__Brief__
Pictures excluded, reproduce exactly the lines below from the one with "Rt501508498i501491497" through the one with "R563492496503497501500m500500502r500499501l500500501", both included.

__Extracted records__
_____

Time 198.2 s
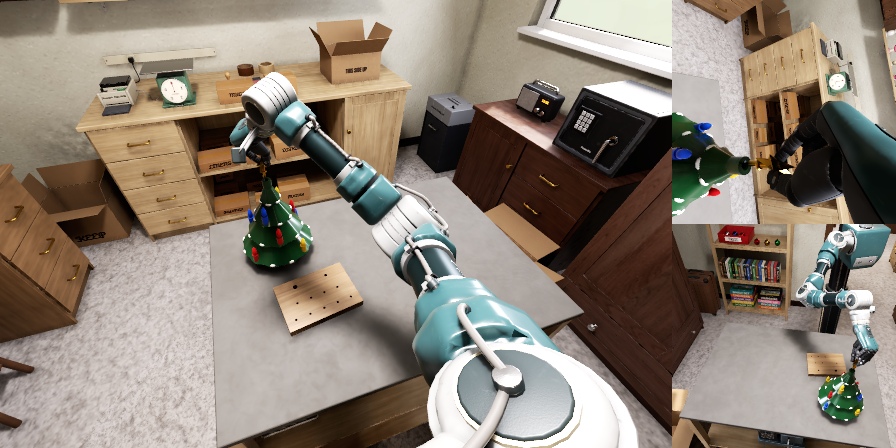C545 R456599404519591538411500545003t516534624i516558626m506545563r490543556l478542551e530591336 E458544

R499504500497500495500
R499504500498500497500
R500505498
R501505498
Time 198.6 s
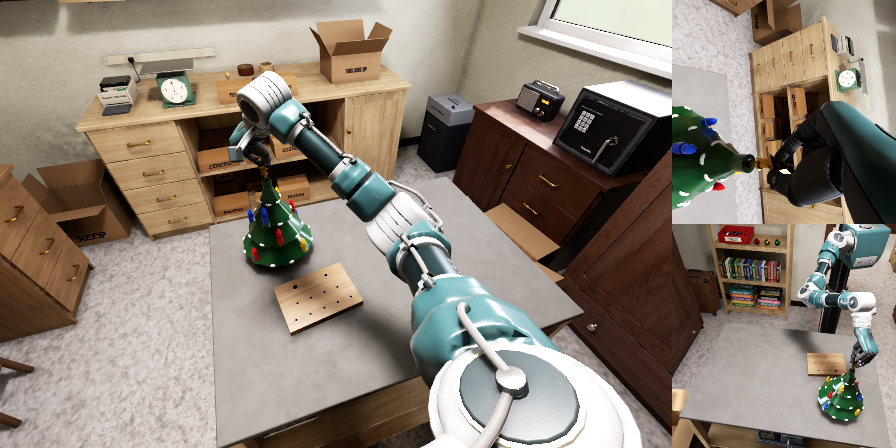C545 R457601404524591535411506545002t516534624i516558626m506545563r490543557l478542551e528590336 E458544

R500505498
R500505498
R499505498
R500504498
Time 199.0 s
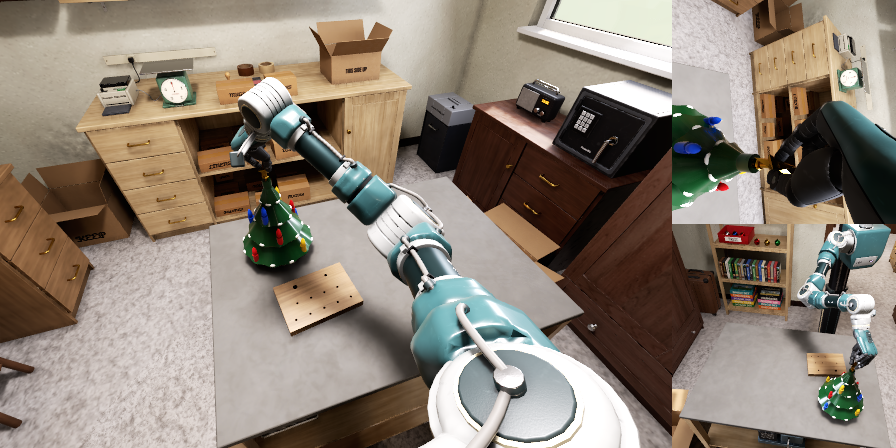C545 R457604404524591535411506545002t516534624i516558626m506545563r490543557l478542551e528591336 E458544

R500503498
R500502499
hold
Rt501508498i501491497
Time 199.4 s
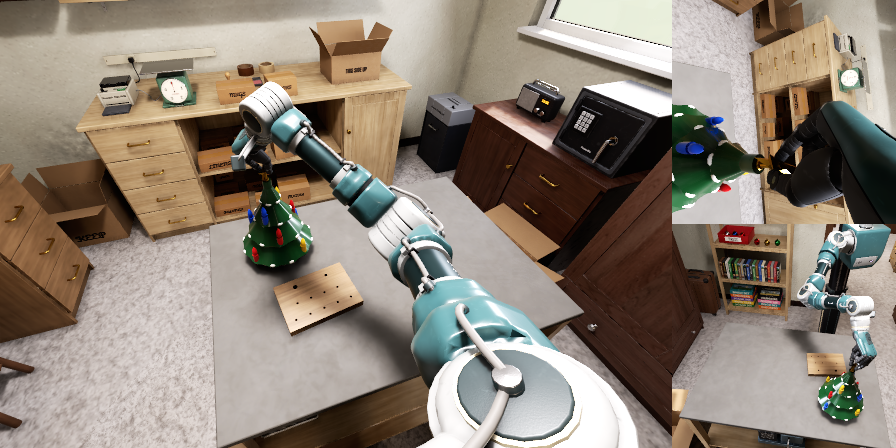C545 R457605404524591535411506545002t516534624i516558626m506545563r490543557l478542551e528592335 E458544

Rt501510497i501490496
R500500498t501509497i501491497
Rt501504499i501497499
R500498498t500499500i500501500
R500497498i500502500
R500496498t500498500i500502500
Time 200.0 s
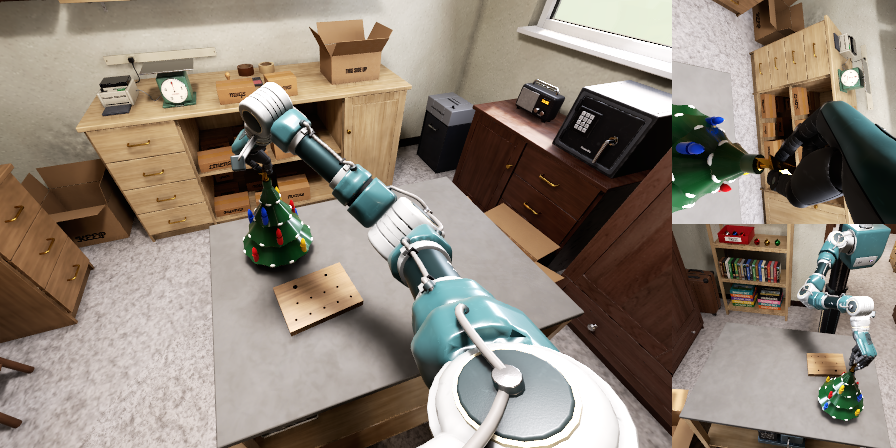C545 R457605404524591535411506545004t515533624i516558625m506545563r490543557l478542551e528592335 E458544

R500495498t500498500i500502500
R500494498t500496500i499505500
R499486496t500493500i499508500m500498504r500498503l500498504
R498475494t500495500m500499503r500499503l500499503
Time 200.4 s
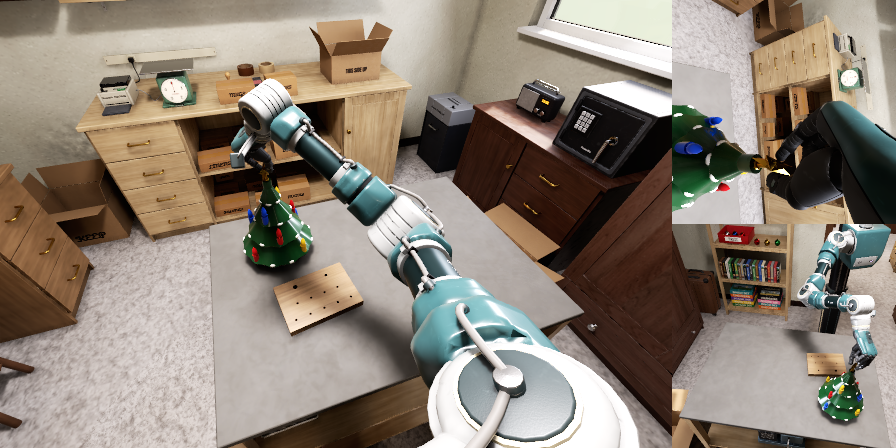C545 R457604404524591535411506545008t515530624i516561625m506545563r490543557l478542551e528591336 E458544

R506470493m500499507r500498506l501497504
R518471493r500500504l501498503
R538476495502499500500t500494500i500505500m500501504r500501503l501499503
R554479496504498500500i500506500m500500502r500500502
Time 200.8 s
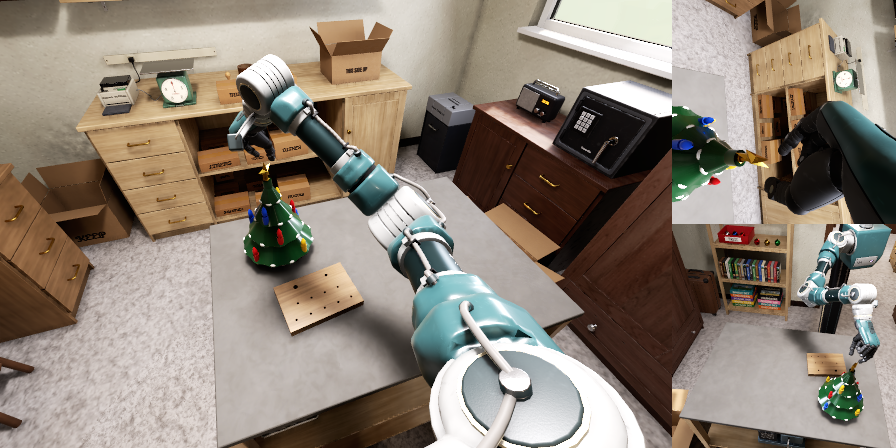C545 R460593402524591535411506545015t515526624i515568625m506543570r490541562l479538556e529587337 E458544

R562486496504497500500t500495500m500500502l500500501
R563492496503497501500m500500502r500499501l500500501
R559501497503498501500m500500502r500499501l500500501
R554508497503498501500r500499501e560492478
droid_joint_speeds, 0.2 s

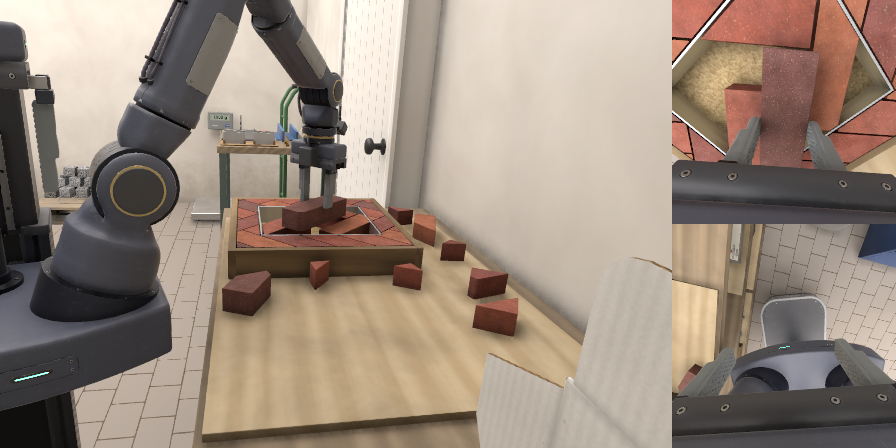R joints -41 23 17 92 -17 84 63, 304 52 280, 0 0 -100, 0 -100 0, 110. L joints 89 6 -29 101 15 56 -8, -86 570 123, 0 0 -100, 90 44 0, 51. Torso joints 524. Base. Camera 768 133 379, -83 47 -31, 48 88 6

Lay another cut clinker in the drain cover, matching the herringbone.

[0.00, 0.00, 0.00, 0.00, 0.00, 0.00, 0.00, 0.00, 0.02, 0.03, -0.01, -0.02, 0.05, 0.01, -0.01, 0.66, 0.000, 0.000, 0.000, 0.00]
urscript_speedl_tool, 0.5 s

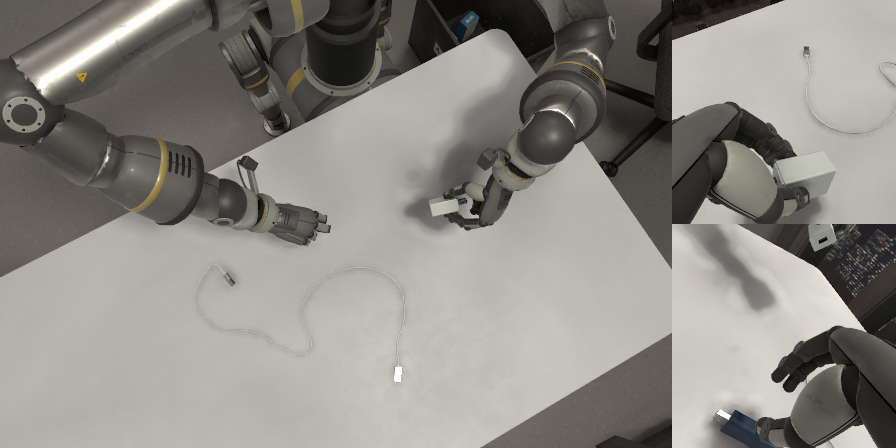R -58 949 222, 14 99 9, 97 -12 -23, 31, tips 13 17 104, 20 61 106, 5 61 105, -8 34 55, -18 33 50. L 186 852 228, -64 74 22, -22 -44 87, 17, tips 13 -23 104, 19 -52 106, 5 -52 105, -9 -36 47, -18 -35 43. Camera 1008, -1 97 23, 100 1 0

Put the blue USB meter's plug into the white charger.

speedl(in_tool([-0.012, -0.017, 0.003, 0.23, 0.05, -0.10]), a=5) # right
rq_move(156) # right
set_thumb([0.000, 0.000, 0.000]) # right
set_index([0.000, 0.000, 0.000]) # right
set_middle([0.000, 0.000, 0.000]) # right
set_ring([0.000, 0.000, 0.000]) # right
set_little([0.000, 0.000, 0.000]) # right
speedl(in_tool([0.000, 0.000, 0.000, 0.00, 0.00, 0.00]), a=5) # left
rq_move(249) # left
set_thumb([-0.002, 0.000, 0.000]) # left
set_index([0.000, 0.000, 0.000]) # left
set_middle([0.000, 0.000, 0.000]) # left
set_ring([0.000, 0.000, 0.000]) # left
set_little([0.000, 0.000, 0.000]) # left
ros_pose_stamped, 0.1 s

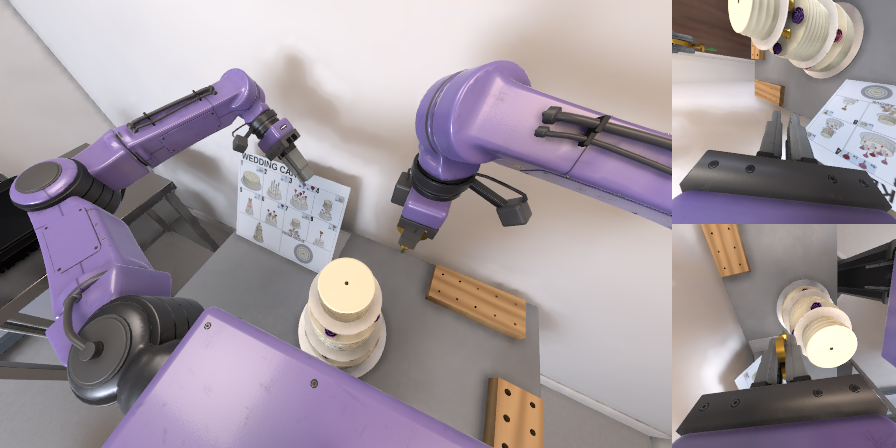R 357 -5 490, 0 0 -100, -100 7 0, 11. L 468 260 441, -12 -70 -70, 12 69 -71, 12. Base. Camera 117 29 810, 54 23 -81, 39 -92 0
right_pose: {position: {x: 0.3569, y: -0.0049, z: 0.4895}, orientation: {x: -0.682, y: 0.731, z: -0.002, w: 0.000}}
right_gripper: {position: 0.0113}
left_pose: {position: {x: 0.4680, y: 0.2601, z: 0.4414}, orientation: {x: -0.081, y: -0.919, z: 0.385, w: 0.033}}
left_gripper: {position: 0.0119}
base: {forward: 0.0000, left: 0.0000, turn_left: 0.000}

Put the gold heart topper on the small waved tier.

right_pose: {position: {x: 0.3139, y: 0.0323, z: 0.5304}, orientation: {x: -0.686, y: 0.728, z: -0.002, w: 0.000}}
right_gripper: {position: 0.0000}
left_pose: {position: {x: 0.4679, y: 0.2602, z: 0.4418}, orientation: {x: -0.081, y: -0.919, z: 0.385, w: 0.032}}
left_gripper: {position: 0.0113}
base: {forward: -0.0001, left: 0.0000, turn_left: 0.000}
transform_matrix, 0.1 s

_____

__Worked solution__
Rt501508498i501491497
Time 199.4 s
C545 R457605404524591535411506545002t516534624i516558626m506545563r490543557l478542551e528592335 E458544

Rt501510497i501490496
R500500498t501509497i501491497
Rt501504499i501497499
R500498498t500499500i500501500
R500497498i500502500
R500496498t500498500i500502500
Time 200.0 s
C545 R457605404524591535411506545004t515533624i516558625m506545563r490543557l478542551e528592335 E458544

R500495498t500498500i500502500
R500494498t500496500i499505500
R499486496t500493500i499508500m500498504r500498503l500498504
R498475494t500495500m500499503r500499503l500499503
Time 200.4 s
C545 R457604404524591535411506545008t515530624i516561625m506545563r490543557l478542551e528591336 E458544

R506470493m500499507r500498506l501497504
R518471493r500500504l501498503
R538476495502499500500t500494500i500505500m500501504r500501503l501499503
R554479496504498500500i500506500m500500502r500500502
Time 200.8 s
C545 R460593402524591535411506545015t515526624i515568625m506543570r490541562l479538556e529587337 E458544

R562486496504497500500t500495500m500500502l500500501
R563492496503497501500m500500502r500499501l500500501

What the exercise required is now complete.